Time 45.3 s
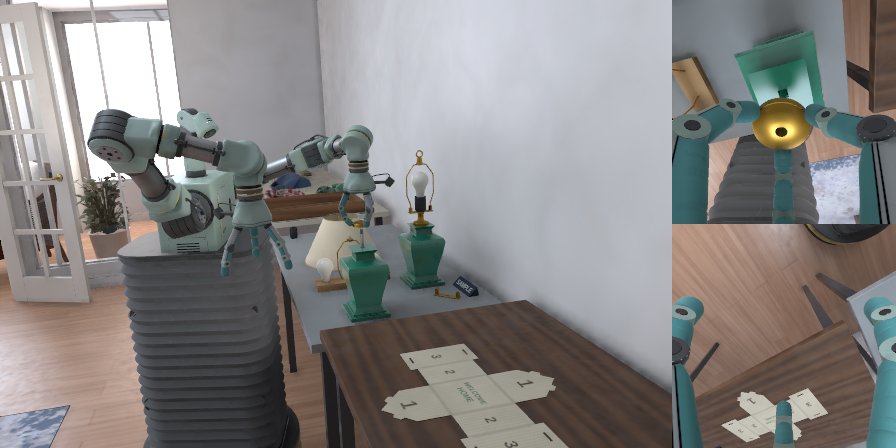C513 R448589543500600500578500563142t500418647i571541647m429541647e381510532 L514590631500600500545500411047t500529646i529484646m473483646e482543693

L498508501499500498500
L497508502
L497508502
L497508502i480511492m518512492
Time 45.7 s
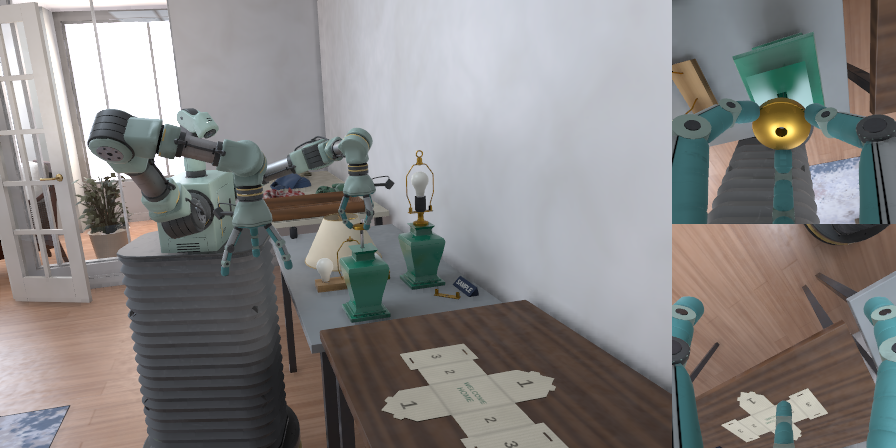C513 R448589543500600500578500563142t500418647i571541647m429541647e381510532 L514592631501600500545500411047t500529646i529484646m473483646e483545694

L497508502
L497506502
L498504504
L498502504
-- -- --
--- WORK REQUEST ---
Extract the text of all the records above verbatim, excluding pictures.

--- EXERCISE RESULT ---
Time 45.3 s
C513 R448589543500600500578500563142t500418647i571541647m429541647e381510532 L514590631500600500545500411047t500529646i529484646m473483646e482543693

L498508501499500498500
L497508502
L497508502
L497508502i480511492m518512492
Time 45.7 s
C513 R448589543500600500578500563142t500418647i571541647m429541647e381510532 L514592631501600500545500411047t500529646i529484646m473483646e483545694

L497508502
L497506502
L498504504
L498502504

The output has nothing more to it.